The smells, created by Rhodia perfumer Selma Weidenfeld, were criticized for a lack of subtlety.
Time
thought they “will probably seem phony, even to the average uneducated nose. A beautiful old pine grove in Peking, for instance, smells rather like a subway rest room on disinfectant day.” (I sympathize with Weidenfeld; a formula that smells great on a test blotter can fall apart completely when it fills an entire room. Asking her to design at her desk fragrances meant to be smelled throughout an auditorium was like expecting the guy who etches your name on a rice grain to do it in skywriting.) The sheer number and range of the AromaRama smells were overwhelming: jasmine, grassland, incense, spices, soy sauce, a tiger, and a pungent waterfront, among others. Instead of heightening reality, the smells were distracting, according to the mass of critics at the
New York Times, Variety,
and
The New Yorker.

Then there was the problem of synchronization. Every so often, said
Variety,
“the machine-made olfactory flavors don’t correspond with what’s on view.”
Time
complained that “the smells are not always removed as rapidly as the scene requires: at one point the audience distinctly smells grass in the middle of the Gobi Desert.” Paul Baise, who worked for Reade in advertising and public relations, experienced this firsthand. He tells me that AromaRama “worked part-time but not over a period of time, because after a while all the smells melded into one, they overlapped into each other, and they were coming out onto the screen with the wrong image. It was doomed because it got off sync.”

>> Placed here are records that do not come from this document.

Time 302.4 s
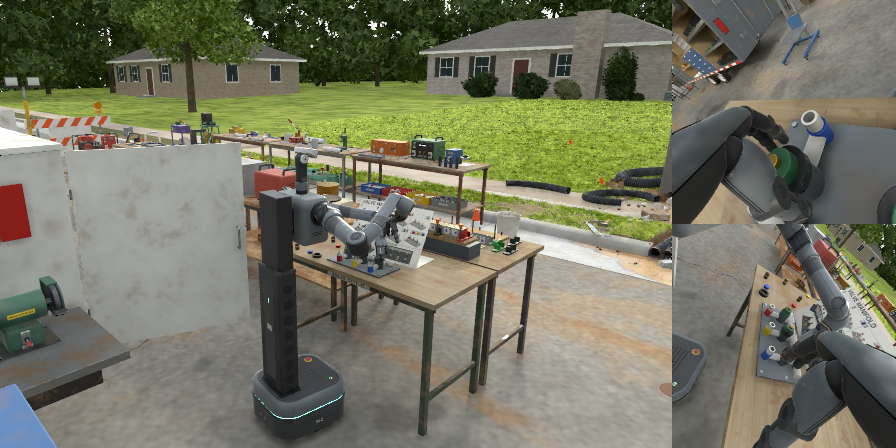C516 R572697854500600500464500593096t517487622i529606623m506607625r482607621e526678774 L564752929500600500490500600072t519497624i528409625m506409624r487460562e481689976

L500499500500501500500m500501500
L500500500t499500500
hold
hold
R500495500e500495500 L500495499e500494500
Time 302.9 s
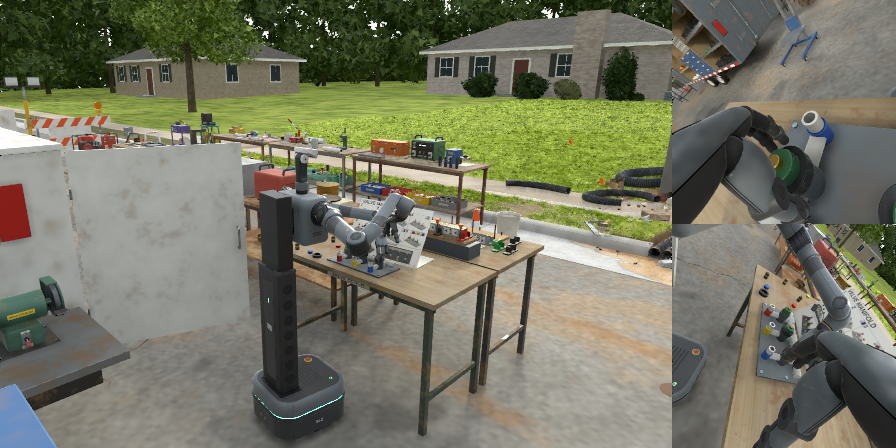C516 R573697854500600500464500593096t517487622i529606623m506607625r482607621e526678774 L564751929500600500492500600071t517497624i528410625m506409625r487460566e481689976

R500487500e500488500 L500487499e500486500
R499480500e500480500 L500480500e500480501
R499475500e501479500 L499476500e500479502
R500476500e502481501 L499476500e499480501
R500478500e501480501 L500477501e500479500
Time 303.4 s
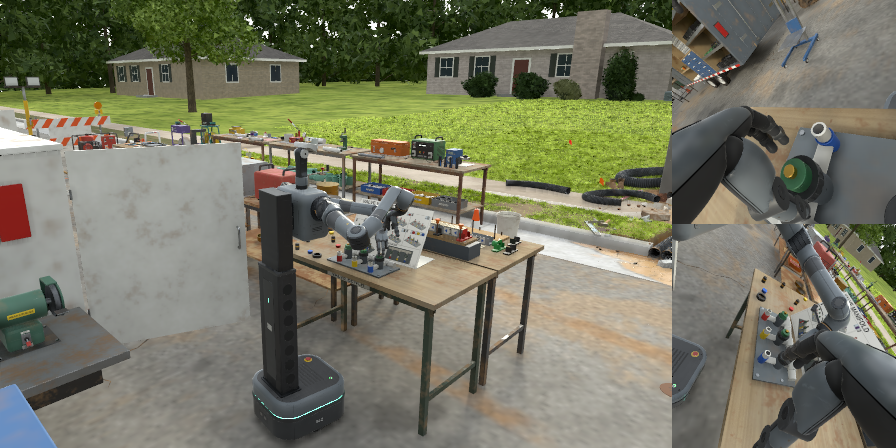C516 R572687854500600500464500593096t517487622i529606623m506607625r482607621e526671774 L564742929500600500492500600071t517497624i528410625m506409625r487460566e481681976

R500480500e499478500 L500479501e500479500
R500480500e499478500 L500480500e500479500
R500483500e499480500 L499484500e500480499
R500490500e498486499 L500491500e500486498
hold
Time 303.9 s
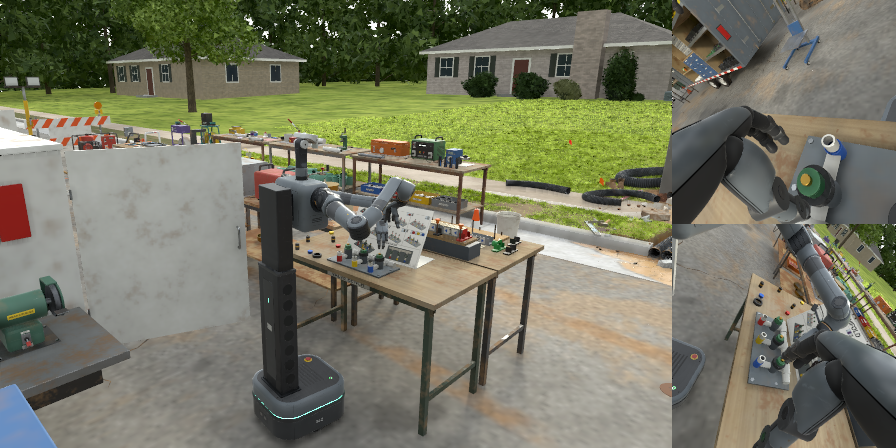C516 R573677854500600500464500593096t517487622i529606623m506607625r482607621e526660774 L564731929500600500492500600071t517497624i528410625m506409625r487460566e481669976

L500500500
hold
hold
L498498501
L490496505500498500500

More than a whiff of cynicism hovered over Reade’s project, beginning with its name: AromaRama made fun of Michael Todd’s Cinerama. In the only original footage he added to the movie, Reade took a swipe at Lowell Thomas’s introductory appearance in
This Is Cinerama.
In the opening sequence of
Great Wall,
Reade had NBC television news anchor Chet Huntley demonstrate AromaRama by slicing the orange in half. The choice of
Great Wall
as a movie vehicle was another dig at the Todds; travelogues were a Cinerama specialty:
Cinerama Holiday
(1955) and
Cinerama South Seas Adventure
(1958), for example. Reade’s tactics got under Mike junior’s skin. On his Christmas card for 1959, he printed a verse that began, “Let kind oblivion overtake / all other ’scopes and ’ramas,’” and continued, “Into this world of much dissension / I bring you some fun in a brand new dimension.”